LBC is an indirect subsidiary of ABN AMRO Bank N.V. (Bank) which
is headquartered in Amsterdam, the Netherlands. The Bank currently
has over $500 billion in assets, approximately 111,000 employees,
and a network of over 3,500 offices in over 60 countries. The Bank
maintains several branches, agencies, and offices in the United States.
LaSalle Bank Corporation
Member of the ABN AMRO Group
LBC is a financial holding company headquartered in Chicago, Illinois.
LBC owns LaSalle Bank National Association located in Chicago, Illinois
and Standard Federal Bank National Association, located in Troy,
Michigan. These banks maintain over 400 offices in Illinois, Michigan
and Indiana. ABN AMRO Financial Services, Inc., is a subsidiary of
LaSalle Bank National Association. ABN AMRO Mortgage Group, Inc.,
is a subsidiary of Standard Federal Bank National Association.
As we indicated
in our letter commenting on the “Joint Advance
Notice of Proposed Rulemaking regarding the Community Reinvestment
Act Regulations” on October 17, 2001, we believe that substantial
changes to the Regulation at this time might not only require new
changes to record keeping systems and procedures, but could also
undermine the ability to accurately track trends and patterns in
Community Reinvestment activity over time. We believe that changes
made in 1995 substantially improved the Community Reinvestment Act
by their concentration on bottom line results rather than process,
and that further time should be allowed to realize the full impact
of those changes.
With that in mind, reflecting on the proposals recommended in the
current Notice of Proposed Rulemaking on the Community Reinvestment
Act (CRA), we would like to make the following comments and recommendations:
Community Development and the Investment Test.

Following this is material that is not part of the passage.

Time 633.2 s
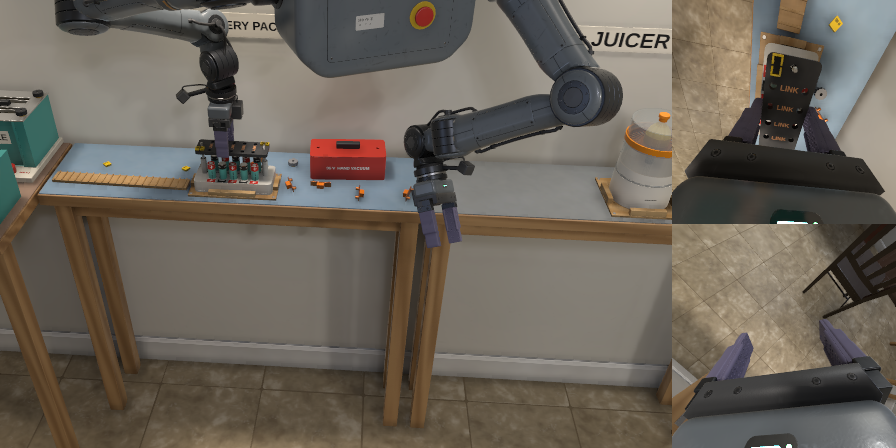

The Notice of Proposed Rulemaking properly acknowledges that under
the felt pressure of the Investment Test, some banks may have invested
in community development projects which were in fact economically
unsound. The NPR also more than once highlights the importance
of the “performance context” as an important aspect
of CRA implementation and evaluation of an institution’s
CRA program. Within the context of an examination, performance
context needs to be stressed by Examiners, so institutions will
not be penalized if legitimate CD investment opportunities are
not available to them. This will alleviate the temptation to make
economically unsound and imprudent investments. In this scenario
the community development rating would be based on the totality
of the institution’s CD activities, without regard to a percentage
weighting of the lending, investment, or services mix.
Weight given to Community Development Investments from past exams.
Past investments still on the books represent funds which are not
now available for other profitable uses. We believe, therefore,
that the bank should receive credit for the full amount of the
current balance in these investments. By the same token, credit
should also be given for commitments since they bind the institution
to meet a funding responsibility in the future.
LaSalle Bank Corporation
Member of the ABN AMRO Group
Fair Lending/Predatory Lending component of the CRA Examination
We have some reservation about dealing with fair lending issues in
the context of the CRA examination and performance evaluation.
When indications arise during the CRA examination which suggest
the possibility that discrimination may have taken place, the Examiners
should investigate the matter fully and deal with it as appropriate
and is the current practice. Ideally fair lending considerations
should affect the CRA rating only if they substantially subvert
the goals of the CRA.
Specific identification
of “asset based” lending or “equity
stripping” as an abusive and predatory practice is not unreasonable.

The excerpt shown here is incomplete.